Viró de nuevo hacia su madre, que se agarraba el pomo de la puerta como si fuera la única sujeción para permanecer en pie. Sollozaba sin consuelo, dificultándole la respiración. La misma enfermera que acababa de hablar, se acercó a ella. Acogió una de sus manos entre las de ella con intención reconfortante.

—¿Qué…es? —balbuceó Elena, intuyendo de antemano lo que iban a decirle.

En su rostro se podía leer el pánico que sentía. El estado de horror quedaba implícito en esa mirada cargada de dolor y sufrimiento, que intentaba retener las lágrimas y mantener mínimamente la compostura.

La enfermera, sin soltarla aún, respiró hondo antes de contestarle.

—Ha entrado en coma. No hay nada que podamos hacer.

Escuchar aquello fue para Alejandra una gran conmoción. Entender de repente lo que estaba pasando le hizo sentirse al borde de un abismo, uno pesado y asfixiante. Pero ver el indescriptible desconsuelo de su madre, cómo se dejaba caer al suelo y se hacía un ovillo apoyada aún a la puerta, le provocó tal dolor que no pudo más que deshacerse en llanto.

Aquello no podía ser cierto; no podía ser real.
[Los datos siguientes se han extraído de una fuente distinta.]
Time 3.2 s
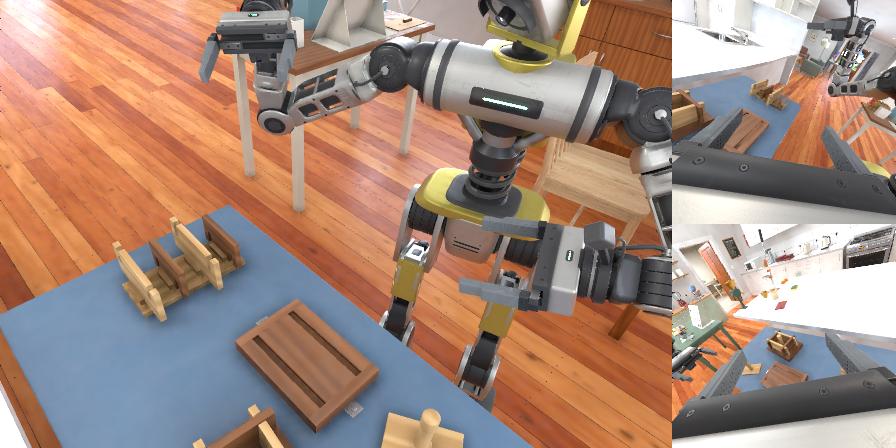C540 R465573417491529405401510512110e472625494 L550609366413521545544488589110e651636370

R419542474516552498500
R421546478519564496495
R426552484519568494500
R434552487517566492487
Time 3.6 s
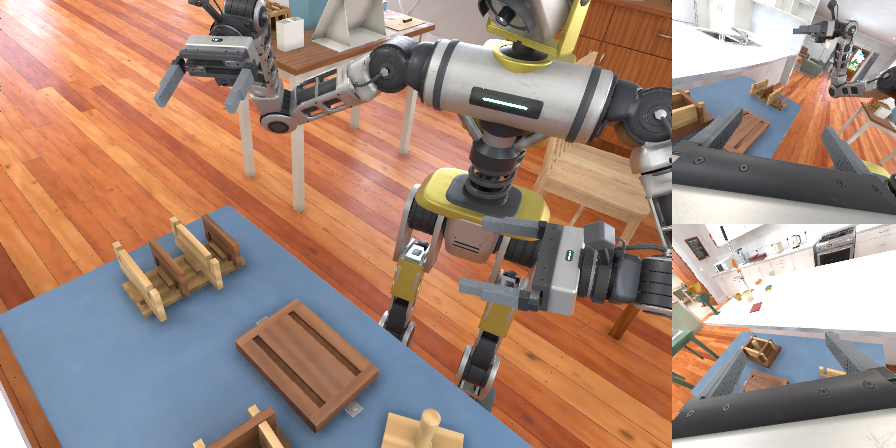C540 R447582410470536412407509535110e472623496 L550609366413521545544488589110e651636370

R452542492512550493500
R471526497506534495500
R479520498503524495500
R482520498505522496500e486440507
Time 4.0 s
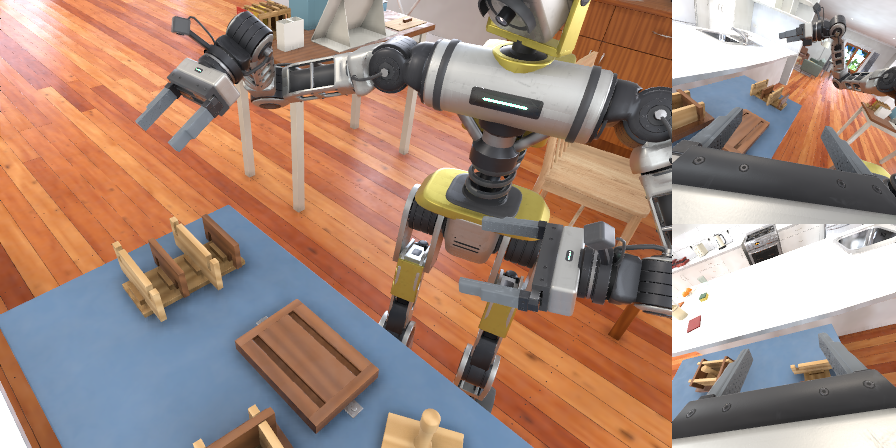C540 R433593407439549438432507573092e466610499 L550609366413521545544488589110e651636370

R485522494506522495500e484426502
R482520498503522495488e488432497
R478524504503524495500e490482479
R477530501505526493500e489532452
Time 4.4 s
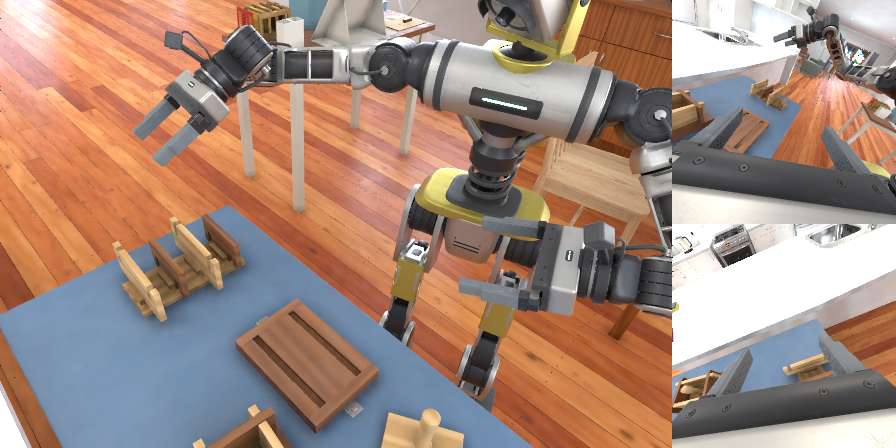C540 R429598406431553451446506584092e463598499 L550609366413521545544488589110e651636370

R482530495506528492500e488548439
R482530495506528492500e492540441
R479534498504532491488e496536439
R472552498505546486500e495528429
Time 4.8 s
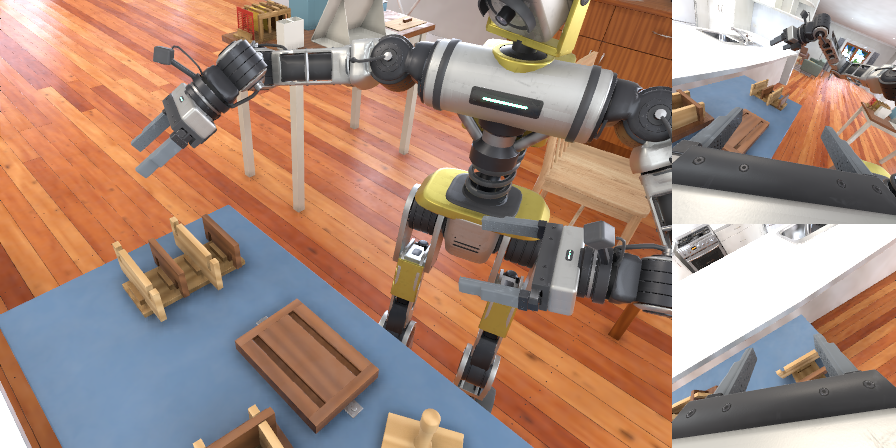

Ella estaba ahí, junto a ellos, en la misma habitación. ¿Por qué no querían verla? Estaba llorando y sentía escalofríos. Tenía miedo, muchísimo; estaba aterrada. Eso tenía que significar algo, y es que ella no se había ido. No del todo; aún no. Todavía tenía ganas de luchar y fuerzas para hacerlo. Porque quería vivir. Quería aferrarse a la vida; no renunciar a ella.